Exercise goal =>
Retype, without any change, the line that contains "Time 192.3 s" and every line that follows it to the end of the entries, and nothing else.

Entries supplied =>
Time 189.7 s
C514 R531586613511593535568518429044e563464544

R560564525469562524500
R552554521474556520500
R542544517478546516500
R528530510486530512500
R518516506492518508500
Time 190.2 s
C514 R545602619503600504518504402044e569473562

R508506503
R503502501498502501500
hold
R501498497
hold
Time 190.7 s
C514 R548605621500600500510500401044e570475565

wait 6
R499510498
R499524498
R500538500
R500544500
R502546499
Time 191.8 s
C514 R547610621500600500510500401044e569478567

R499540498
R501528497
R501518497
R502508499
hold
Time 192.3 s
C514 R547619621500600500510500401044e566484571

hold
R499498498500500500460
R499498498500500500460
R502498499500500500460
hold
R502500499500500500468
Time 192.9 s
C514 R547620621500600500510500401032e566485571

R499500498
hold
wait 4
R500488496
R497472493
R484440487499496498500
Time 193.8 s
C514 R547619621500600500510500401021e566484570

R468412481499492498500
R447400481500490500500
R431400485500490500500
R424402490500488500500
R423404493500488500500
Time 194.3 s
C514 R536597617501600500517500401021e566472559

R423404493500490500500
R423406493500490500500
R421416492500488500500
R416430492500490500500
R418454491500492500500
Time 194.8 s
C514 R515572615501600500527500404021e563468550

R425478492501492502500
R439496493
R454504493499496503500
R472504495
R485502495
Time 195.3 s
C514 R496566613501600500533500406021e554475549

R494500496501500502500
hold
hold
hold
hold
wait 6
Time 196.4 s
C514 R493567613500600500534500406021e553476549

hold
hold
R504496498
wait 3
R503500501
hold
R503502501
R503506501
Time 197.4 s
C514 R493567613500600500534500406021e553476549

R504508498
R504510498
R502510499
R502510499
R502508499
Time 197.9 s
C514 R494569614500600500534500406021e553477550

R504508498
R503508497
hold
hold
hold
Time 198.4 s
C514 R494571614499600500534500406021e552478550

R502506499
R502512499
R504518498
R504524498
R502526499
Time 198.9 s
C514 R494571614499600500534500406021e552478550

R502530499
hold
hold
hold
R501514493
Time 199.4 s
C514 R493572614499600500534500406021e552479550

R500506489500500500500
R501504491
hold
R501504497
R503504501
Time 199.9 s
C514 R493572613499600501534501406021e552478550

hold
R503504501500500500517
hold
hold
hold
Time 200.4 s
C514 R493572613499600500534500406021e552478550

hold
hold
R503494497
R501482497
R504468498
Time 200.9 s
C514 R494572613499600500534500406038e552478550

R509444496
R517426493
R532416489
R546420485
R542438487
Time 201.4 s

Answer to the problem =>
Time 192.3 s
C514 R547619621500600500510500401044e566484571

hold
R499498498500500500460
R499498498500500500460
R502498499500500500460
hold
R502500499500500500468
Time 192.9 s
C514 R547620621500600500510500401032e566485571

R499500498
hold
wait 4
R500488496
R497472493
R484440487499496498500
Time 193.8 s
C514 R547619621500600500510500401021e566484570

R468412481499492498500
R447400481500490500500
R431400485500490500500
R424402490500488500500
R423404493500488500500
Time 194.3 s
C514 R536597617501600500517500401021e566472559

R423404493500490500500
R423406493500490500500
R421416492500488500500
R416430492500490500500
R418454491500492500500
Time 194.8 s
C514 R515572615501600500527500404021e563468550

R425478492501492502500
R439496493
R454504493499496503500
R472504495
R485502495
Time 195.3 s
C514 R496566613501600500533500406021e554475549

R494500496501500502500
hold
hold
hold
hold
wait 6
Time 196.4 s
C514 R493567613500600500534500406021e553476549

hold
hold
R504496498
wait 3
R503500501
hold
R503502501
R503506501
Time 197.4 s
C514 R493567613500600500534500406021e553476549

R504508498
R504510498
R502510499
R502510499
R502508499
Time 197.9 s
C514 R494569614500600500534500406021e553477550

R504508498
R503508497
hold
hold
hold
Time 198.4 s
C514 R494571614499600500534500406021e552478550

R502506499
R502512499
R504518498
R504524498
R502526499
Time 198.9 s
C514 R494571614499600500534500406021e552478550

R502530499
hold
hold
hold
R501514493
Time 199.4 s
C514 R493572614499600500534500406021e552479550

R500506489500500500500
R501504491
hold
R501504497
R503504501
Time 199.9 s
C514 R493572613499600501534501406021e552478550

hold
R503504501500500500517
hold
hold
hold
Time 200.4 s
C514 R493572613499600500534500406021e552478550

hold
hold
R503494497
R501482497
R504468498
Time 200.9 s
C514 R494572613499600500534500406038e552478550

R509444496
R517426493
R532416489
R546420485
R542438487
Time 201.4 s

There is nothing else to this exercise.